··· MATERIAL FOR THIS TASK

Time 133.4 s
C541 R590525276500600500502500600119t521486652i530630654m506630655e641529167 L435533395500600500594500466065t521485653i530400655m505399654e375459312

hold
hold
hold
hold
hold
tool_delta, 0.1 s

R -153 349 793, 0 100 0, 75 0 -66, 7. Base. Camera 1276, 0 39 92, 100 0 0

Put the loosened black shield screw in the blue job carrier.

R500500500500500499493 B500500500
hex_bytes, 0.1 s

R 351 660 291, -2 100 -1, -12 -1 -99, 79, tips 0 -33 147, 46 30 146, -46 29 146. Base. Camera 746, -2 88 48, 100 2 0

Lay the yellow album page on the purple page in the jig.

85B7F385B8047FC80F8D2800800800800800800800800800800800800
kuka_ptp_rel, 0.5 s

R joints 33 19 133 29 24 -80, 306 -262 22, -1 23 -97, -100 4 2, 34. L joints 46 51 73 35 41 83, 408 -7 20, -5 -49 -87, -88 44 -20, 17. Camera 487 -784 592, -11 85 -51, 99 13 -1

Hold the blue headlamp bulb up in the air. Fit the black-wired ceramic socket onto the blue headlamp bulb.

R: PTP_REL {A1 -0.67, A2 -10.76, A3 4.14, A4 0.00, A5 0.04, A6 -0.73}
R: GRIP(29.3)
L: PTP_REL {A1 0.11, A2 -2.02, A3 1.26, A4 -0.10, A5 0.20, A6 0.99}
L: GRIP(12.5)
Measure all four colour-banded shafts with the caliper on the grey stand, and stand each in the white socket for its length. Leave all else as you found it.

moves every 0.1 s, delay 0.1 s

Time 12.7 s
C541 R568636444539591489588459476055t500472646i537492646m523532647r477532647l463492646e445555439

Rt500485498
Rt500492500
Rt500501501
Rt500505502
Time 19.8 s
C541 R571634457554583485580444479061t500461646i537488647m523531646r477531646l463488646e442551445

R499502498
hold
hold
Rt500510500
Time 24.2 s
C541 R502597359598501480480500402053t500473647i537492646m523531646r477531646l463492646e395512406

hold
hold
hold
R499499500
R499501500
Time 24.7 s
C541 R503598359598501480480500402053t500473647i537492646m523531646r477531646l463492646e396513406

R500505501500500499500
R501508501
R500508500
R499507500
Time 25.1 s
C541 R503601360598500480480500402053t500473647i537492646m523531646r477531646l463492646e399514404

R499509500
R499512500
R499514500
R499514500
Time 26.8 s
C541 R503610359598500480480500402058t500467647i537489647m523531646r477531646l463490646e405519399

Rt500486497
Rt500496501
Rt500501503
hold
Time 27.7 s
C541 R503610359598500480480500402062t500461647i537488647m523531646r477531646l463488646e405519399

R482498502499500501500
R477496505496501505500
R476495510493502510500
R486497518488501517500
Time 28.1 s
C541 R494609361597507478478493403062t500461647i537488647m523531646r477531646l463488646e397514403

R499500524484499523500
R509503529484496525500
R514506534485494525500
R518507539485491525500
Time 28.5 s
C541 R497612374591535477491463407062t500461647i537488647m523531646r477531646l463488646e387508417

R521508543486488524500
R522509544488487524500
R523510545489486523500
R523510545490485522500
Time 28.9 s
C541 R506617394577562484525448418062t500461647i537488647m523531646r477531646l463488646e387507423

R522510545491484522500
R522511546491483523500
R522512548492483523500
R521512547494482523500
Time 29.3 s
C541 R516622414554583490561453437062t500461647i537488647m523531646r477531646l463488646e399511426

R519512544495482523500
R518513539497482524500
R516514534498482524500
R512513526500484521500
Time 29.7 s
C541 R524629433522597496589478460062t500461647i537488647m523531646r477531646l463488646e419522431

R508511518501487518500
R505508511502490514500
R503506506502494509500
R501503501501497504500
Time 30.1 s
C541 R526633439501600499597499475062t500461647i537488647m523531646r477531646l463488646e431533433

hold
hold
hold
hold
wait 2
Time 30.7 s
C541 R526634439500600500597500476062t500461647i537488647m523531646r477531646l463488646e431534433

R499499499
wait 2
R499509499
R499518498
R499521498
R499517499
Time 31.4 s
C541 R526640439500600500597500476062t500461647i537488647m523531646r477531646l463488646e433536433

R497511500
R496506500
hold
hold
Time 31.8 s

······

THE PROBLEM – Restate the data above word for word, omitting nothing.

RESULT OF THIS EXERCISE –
Time 133.4 s
C541 R590525276500600500502500600119t521486652i530630654m506630655e641529167 L435533395500600500594500466065t521485653i530400655m505399654e375459312

hold
hold
hold
hold
hold
tool_delta, 0.1 s

R -153 349 793, 0 100 0, 75 0 -66, 7. Base. Camera 1276, 0 39 92, 100 0 0

Put the loosened black shield screw in the blue job carrier.

R500500500500500499493 B500500500
hex_bytes, 0.1 s

R 351 660 291, -2 100 -1, -12 -1 -99, 79, tips 0 -33 147, 46 30 146, -46 29 146. Base. Camera 746, -2 88 48, 100 2 0

Lay the yellow album page on the purple page in the jig.

85B7F385B8047FC80F8D2800800800800800800800800800800800800
kuka_ptp_rel, 0.5 s

R joints 33 19 133 29 24 -80, 306 -262 22, -1 23 -97, -100 4 2, 34. L joints 46 51 73 35 41 83, 408 -7 20, -5 -49 -87, -88 44 -20, 17. Camera 487 -784 592, -11 85 -51, 99 13 -1

Hold the blue headlamp bulb up in the air. Fit the black-wired ceramic socket onto the blue headlamp bulb.

R: PTP_REL {A1 -0.67, A2 -10.76, A3 4.14, A4 0.00, A5 0.04, A6 -0.73}
R: GRIP(29.3)
L: PTP_REL {A1 0.11, A2 -2.02, A3 1.26, A4 -0.10, A5 0.20, A6 0.99}
L: GRIP(12.5)
Measure all four colour-banded shafts with the caliper on the grey stand, and stand each in the white socket for its length. Leave all else as you found it.

moves every 0.1 s, delay 0.1 s

Time 12.7 s
C541 R568636444539591489588459476055t500472646i537492646m523532647r477532647l463492646e445555439

Rt500485498
Rt500492500
Rt500501501
Rt500505502
Time 19.8 s
C541 R571634457554583485580444479061t500461646i537488647m523531646r477531646l463488646e442551445

R499502498
hold
hold
Rt500510500
Time 24.2 s
C541 R502597359598501480480500402053t500473647i537492646m523531646r477531646l463492646e395512406

hold
hold
hold
R499499500
R499501500
Time 24.7 s
C541 R503598359598501480480500402053t500473647i537492646m523531646r477531646l463492646e396513406

R500505501500500499500
R501508501
R500508500
R499507500
Time 25.1 s
C541 R503601360598500480480500402053t500473647i537492646m523531646r477531646l463492646e399514404

R499509500
R499512500
R499514500
R499514500
Time 26.8 s
C541 R503610359598500480480500402058t500467647i537489647m523531646r477531646l463490646e405519399

Rt500486497
Rt500496501
Rt500501503
hold
Time 27.7 s
C541 R503610359598500480480500402062t500461647i537488647m523531646r477531646l463488646e405519399

R482498502499500501500
R477496505496501505500
R476495510493502510500
R486497518488501517500
Time 28.1 s
C541 R494609361597507478478493403062t500461647i537488647m523531646r477531646l463488646e397514403

R499500524484499523500
R509503529484496525500
R514506534485494525500
R518507539485491525500
Time 28.5 s
C541 R497612374591535477491463407062t500461647i537488647m523531646r477531646l463488646e387508417

R521508543486488524500
R522509544488487524500
R523510545489486523500
R523510545490485522500
Time 28.9 s
C541 R506617394577562484525448418062t500461647i537488647m523531646r477531646l463488646e387507423

R522510545491484522500
R522511546491483523500
R522512548492483523500
R521512547494482523500
Time 29.3 s
C541 R516622414554583490561453437062t500461647i537488647m523531646r477531646l463488646e399511426

R519512544495482523500
R518513539497482524500
R516514534498482524500
R512513526500484521500
Time 29.7 s
C541 R524629433522597496589478460062t500461647i537488647m523531646r477531646l463488646e419522431

R508511518501487518500
R505508511502490514500
R503506506502494509500
R501503501501497504500
Time 30.1 s
C541 R526633439501600499597499475062t500461647i537488647m523531646r477531646l463488646e431533433

hold
hold
hold
hold
wait 2
Time 30.7 s
C541 R526634439500600500597500476062t500461647i537488647m523531646r477531646l463488646e431534433

R499499499
wait 2
R499509499
R499518498
R499521498
R499517499
Time 31.4 s
C541 R526640439500600500597500476062t500461647i537488647m523531646r477531646l463488646e433536433

R497511500
R496506500
hold
hold
Time 31.8 s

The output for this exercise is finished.